La mentira: el peor error que cometemos

Por Nacha Medina

Todos sabemos que las mentiras son malas, no sirven de mucho porque como decía mi mamá “La mentira tiene patas cortas”. Esa frase me ha acompañado toda mi vida, pero hay veces que uno miente por proteger al otro, por creer que ciertos hábitos que uno tiene están más a salvo si los sabemos sólo nosotras, ya que puede que haya gente que no las va a entender.

El mentirle a un ser cercano es lo menos recomendable del mundo, según yo. Se hace daño por hacer daño, y eso nunca lleva a nada bueno. La persona, cuando descubre la mentira no sólo se queda sin entender el por qué hiciste eso, sino que también se le llena la cabeza de dudas al empezar a pensar que más encima no confiaste en ellos lo suficiente como para decirlo.

Hace poco me tocó mentir, con una estupidez, siendo sincera, lo hice un poco para llevar la fiesta en paz, pero lo que vino después de eso no tuvo nada de pacífico.

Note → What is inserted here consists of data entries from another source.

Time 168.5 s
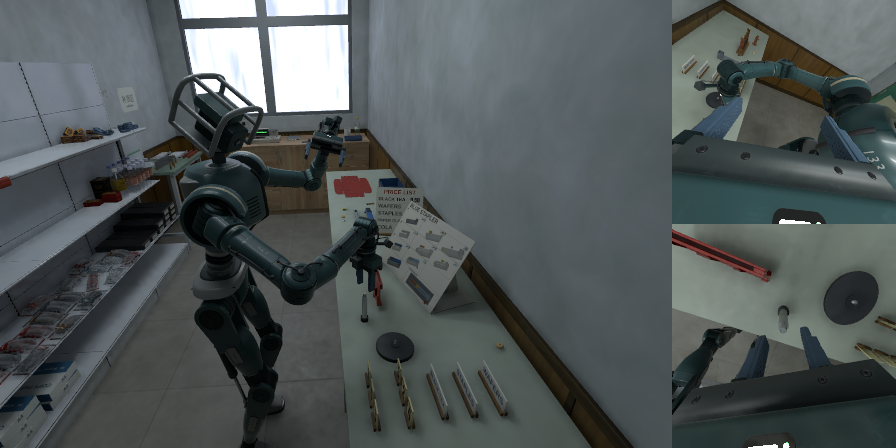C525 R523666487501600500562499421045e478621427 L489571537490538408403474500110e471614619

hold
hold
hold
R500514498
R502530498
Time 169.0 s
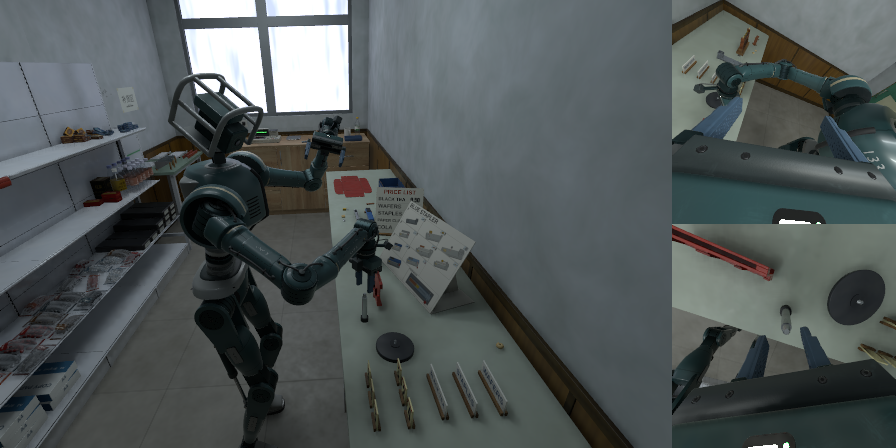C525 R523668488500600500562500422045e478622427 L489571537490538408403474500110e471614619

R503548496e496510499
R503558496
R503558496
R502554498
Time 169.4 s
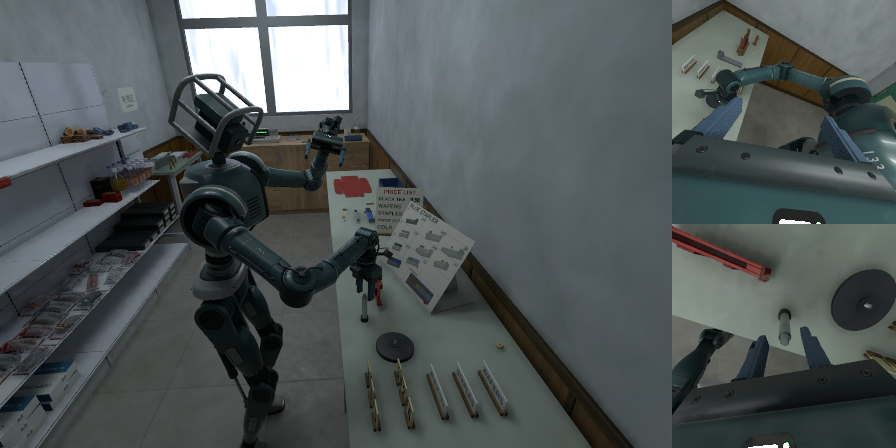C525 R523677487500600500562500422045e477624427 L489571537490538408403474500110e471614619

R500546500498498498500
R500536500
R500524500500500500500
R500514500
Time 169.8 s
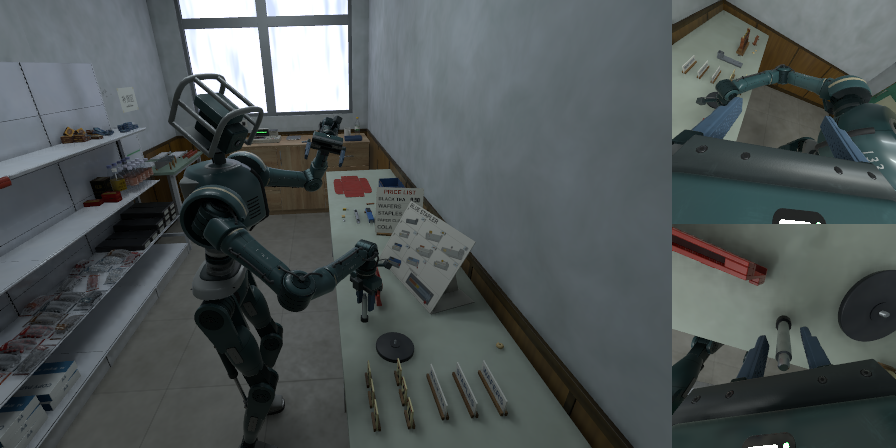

Después de descubierta la mentira, ya sea por cosa de ellos o por una confesión, vienen dudas y reproches, vienen comentarios hirientes y por sobre todo viene la recriminación.

Sinceramente no la recomiendo, es una época en la que nos jactamos de ser empoderadas, en una época en la que decimos estar a cargo de nuestras vidas. En una época así deberían dejar de existir las mentiras.

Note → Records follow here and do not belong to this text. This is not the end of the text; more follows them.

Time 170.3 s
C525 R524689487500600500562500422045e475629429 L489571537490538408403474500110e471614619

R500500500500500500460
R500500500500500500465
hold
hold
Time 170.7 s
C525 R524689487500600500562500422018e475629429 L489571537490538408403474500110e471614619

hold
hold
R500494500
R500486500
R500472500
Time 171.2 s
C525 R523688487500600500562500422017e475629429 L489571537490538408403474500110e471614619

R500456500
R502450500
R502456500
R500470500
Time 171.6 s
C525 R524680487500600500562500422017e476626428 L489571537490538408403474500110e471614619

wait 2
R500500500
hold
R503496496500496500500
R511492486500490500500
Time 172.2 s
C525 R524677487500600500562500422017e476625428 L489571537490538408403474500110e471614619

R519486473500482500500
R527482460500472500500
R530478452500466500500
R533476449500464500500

Ahora, no hay nada mejor que la confesión, ¿por qué? Porque después de la confesión viene el relajo, el sentir que te quitaste un peso de encima, el saber que ahora sí estás actuando como siempre debiste haber actuado, como siempre debió ser.

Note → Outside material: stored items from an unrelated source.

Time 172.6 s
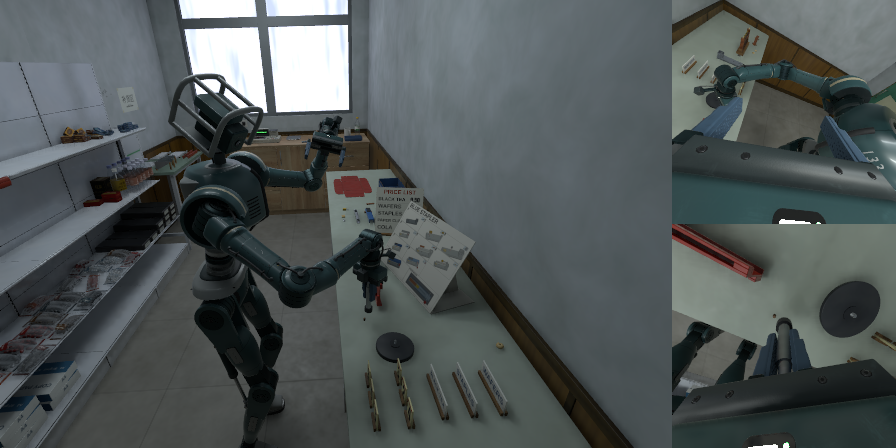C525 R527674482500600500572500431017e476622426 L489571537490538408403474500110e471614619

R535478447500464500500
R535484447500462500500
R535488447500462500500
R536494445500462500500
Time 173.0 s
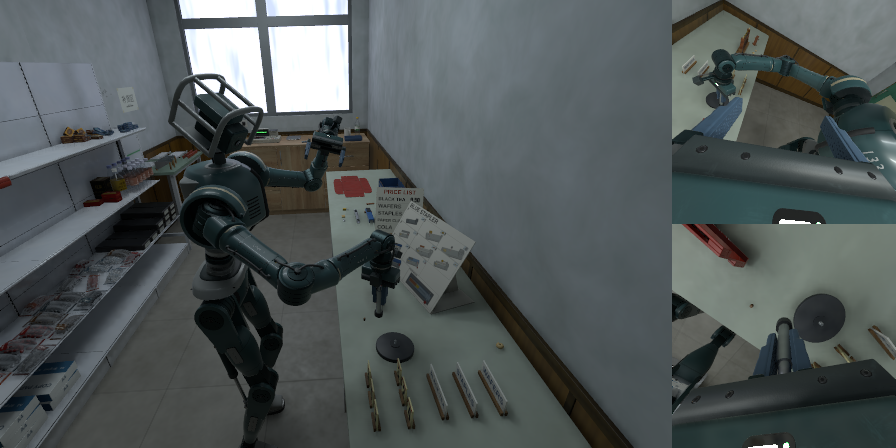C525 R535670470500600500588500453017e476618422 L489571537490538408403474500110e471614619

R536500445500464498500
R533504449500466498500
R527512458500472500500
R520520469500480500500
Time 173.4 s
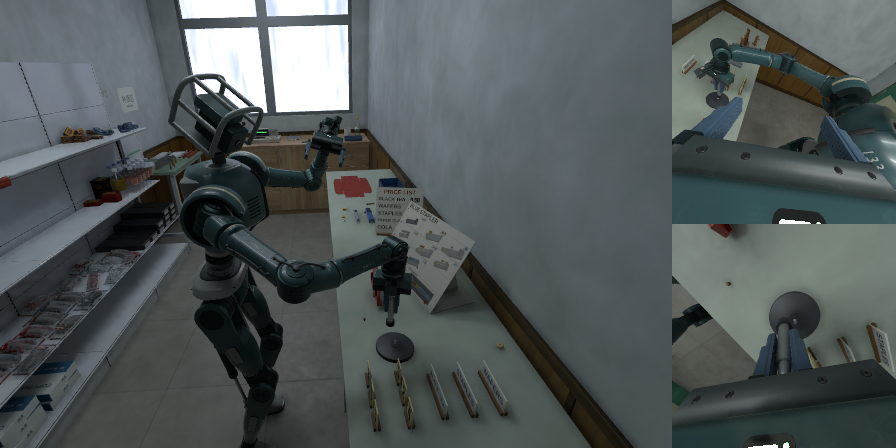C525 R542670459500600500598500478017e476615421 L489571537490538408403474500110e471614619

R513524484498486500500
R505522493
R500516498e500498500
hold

El sincerarse con los otros, las personas correctas por supuesto, trae un momento de “sentirte liviano” mentalmente, algo así como el saber que actúas de buena forma, el saber que estás haciendo lo correcto, tanto para ti como para el resto.

Muchas de las mentiras que decimos a diario son mentiras blancas, las que se llaman así porque por lo general son chicas, sin mayor problema, sin el dolo de querer mentirle al resto.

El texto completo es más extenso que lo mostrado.